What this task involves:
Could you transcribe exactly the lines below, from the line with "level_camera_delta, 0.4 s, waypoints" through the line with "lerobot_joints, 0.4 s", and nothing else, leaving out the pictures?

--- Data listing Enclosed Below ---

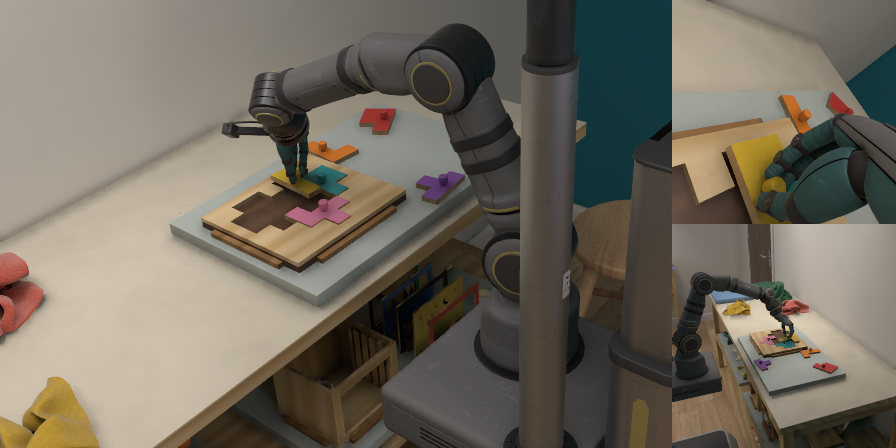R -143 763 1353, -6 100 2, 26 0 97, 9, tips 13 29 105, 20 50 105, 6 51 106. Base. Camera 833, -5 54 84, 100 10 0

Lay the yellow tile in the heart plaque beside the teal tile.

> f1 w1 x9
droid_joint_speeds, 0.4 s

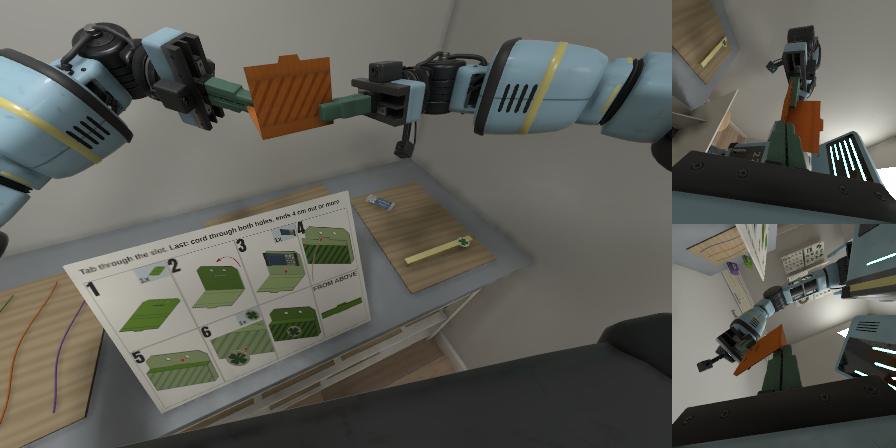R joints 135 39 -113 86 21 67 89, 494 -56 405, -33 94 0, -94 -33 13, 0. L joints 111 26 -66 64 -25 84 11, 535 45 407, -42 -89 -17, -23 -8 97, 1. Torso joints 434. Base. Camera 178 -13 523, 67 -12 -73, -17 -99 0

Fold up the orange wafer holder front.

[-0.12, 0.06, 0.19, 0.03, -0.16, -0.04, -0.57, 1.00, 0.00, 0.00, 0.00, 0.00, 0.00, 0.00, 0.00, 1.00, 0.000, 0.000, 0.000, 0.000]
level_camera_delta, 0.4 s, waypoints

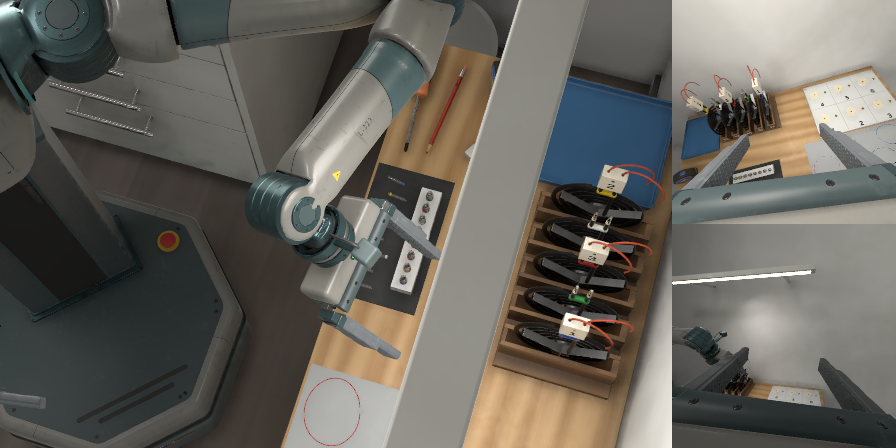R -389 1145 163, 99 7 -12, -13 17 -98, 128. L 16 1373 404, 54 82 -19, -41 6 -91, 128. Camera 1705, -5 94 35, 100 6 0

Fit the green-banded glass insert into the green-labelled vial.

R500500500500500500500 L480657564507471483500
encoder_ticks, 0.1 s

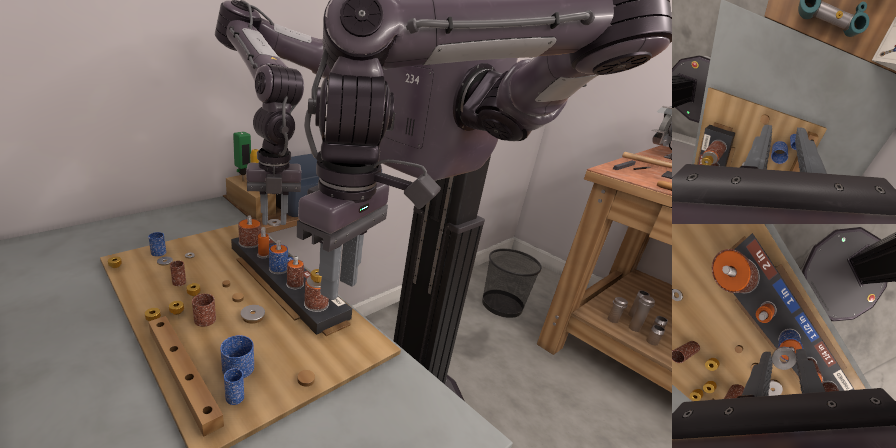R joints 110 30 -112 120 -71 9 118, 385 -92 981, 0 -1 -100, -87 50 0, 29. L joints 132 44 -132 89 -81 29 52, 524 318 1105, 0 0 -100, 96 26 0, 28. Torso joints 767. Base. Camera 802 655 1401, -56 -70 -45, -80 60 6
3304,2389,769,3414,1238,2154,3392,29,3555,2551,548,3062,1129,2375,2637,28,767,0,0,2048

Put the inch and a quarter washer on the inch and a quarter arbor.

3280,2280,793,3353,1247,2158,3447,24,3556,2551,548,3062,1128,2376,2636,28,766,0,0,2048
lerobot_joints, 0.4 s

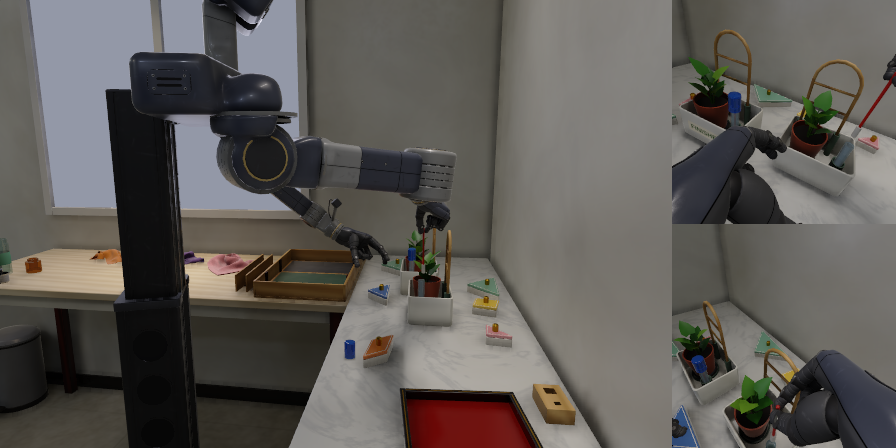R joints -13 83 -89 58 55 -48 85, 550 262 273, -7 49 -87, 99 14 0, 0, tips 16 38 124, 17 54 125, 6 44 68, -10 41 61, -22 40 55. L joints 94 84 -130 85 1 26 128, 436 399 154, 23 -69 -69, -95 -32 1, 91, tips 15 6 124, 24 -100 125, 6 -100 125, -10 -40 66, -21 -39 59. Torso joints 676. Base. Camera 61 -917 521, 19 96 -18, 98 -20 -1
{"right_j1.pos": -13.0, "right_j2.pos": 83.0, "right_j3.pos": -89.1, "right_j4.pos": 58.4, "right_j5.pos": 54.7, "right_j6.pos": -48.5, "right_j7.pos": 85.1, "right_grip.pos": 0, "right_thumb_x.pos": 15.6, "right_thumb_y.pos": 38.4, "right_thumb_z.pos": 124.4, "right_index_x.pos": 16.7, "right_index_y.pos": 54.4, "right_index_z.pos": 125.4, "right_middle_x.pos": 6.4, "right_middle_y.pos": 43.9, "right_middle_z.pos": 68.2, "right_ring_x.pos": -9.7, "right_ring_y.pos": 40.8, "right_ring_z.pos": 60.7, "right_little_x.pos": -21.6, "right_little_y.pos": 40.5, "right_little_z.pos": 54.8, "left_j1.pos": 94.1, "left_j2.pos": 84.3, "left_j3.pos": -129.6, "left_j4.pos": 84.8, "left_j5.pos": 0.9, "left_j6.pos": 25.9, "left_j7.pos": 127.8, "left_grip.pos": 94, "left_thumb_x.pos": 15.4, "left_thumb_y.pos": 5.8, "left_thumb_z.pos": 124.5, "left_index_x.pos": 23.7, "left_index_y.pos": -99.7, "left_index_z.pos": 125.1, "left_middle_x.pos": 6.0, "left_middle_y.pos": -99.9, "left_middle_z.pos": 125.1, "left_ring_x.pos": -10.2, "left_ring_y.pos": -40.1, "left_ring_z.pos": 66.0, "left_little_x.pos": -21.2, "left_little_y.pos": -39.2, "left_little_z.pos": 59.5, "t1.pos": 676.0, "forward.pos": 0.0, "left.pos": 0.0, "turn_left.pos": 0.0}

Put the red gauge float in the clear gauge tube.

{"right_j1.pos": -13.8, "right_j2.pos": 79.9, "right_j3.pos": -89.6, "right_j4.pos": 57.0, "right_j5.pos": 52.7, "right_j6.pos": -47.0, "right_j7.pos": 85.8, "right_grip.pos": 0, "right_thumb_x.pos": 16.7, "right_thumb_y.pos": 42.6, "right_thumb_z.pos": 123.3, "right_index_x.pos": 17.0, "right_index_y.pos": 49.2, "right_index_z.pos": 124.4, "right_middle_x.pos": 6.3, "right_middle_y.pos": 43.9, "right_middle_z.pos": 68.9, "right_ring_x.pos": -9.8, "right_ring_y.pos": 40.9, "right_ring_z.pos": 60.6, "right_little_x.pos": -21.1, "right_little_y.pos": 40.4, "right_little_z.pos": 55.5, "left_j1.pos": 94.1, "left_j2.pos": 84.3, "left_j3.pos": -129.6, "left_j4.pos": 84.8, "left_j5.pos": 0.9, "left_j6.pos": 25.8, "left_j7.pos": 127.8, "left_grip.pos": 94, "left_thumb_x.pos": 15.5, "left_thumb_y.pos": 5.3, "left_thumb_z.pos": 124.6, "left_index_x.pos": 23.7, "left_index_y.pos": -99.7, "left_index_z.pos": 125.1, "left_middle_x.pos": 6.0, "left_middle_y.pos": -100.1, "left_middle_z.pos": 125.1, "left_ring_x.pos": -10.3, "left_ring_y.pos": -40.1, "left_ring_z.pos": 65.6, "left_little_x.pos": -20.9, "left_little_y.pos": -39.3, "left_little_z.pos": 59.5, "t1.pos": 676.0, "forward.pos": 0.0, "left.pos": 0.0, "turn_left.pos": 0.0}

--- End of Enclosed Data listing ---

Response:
level_camera_delta, 0.4 s, waypoints

R -389 1145 163, 99 7 -12, -13 17 -98, 128. L 16 1373 404, 54 82 -19, -41 6 -91, 128. Camera 1705, -5 94 35, 100 6 0

Fit the green-banded glass insert into the green-labelled vial.

R500500500500500500500 L480657564507471483500
encoder_ticks, 0.1 s

R joints 110 30 -112 120 -71 9 118, 385 -92 981, 0 -1 -100, -87 50 0, 29. L joints 132 44 -132 89 -81 29 52, 524 318 1105, 0 0 -100, 96 26 0, 28. Torso joints 767. Base. Camera 802 655 1401, -56 -70 -45, -80 60 6
3304,2389,769,3414,1238,2154,3392,29,3555,2551,548,3062,1129,2375,2637,28,767,0,0,2048

Put the inch and a quarter washer on the inch and a quarter arbor.

3280,2280,793,3353,1247,2158,3447,24,3556,2551,548,3062,1128,2376,2636,28,766,0,0,2048
lerobot_joints, 0.4 s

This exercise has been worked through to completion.